[Form 4] Black Rock Coffee Bar, Inc. Insider Trading Activity
Jeffrey Robert Hernandez, a director and 10% owner of Black Rock Coffee Bar, Inc. (BRCB), reported multiple securities transactions and holdings. The Form 4 discloses a prior award of 2,812 RSUs dated 09/11/2025 that convert into Class A common stock and vest by the earlier of the 2026 annual meeting or one year after the IPO closing. The filing also reports ownership of 3,118,938 LLC Units and a corresponding 11,618,781 shares of Class C common stock (convertible into Class A on a one-for-one basis).

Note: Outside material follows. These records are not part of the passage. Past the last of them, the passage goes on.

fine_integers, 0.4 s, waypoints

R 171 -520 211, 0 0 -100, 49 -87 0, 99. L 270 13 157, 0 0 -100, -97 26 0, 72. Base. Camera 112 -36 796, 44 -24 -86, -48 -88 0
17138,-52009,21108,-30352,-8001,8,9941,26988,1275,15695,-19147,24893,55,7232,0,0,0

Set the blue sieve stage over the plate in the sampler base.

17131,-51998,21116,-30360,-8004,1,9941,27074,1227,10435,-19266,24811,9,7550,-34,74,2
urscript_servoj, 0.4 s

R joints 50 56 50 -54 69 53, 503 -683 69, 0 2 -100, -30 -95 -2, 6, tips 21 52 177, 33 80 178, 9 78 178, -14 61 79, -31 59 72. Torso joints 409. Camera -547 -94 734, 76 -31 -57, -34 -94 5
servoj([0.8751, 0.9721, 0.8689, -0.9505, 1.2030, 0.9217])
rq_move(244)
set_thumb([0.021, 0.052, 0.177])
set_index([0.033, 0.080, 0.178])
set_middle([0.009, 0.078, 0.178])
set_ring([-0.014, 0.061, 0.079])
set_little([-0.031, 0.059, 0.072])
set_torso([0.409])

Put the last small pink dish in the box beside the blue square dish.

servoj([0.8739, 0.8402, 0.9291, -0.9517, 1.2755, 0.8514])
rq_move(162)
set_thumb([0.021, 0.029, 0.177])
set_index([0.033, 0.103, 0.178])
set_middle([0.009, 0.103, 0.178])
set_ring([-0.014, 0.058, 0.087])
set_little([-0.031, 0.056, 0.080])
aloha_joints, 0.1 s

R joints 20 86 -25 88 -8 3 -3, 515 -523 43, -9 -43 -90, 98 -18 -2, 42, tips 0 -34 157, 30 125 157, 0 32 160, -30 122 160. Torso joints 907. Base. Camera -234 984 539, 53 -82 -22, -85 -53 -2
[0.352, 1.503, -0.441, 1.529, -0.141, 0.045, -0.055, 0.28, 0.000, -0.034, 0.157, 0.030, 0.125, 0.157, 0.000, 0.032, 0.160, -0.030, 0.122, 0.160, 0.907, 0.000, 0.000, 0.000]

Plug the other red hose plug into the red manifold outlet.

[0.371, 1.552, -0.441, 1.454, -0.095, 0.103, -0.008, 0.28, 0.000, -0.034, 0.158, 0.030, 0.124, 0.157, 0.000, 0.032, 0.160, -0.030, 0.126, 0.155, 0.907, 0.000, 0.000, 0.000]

The LLC Units and Class C shares are held by Viking Cake BR, LLC and Viking Cake Fuel, LLC, for which Hernandez has voting and investment power; he disclaimers beneficial ownership except to his pecuniary interest.
- Substantial insider alignment: Reporting person holds 3,118,938 LLC Units and a related 11,618,781 Class C shares, indicating significant founder/insider stake.
- Equity tied to management incentives: Award of 2,812 RSUs vests on clear milestones (2026 annual meeting or one year post-IPO closing).
- Concentrated ownership structure: Large holdings are held through affiliated LLCs, which may limit immediate public float and reduce liquidity.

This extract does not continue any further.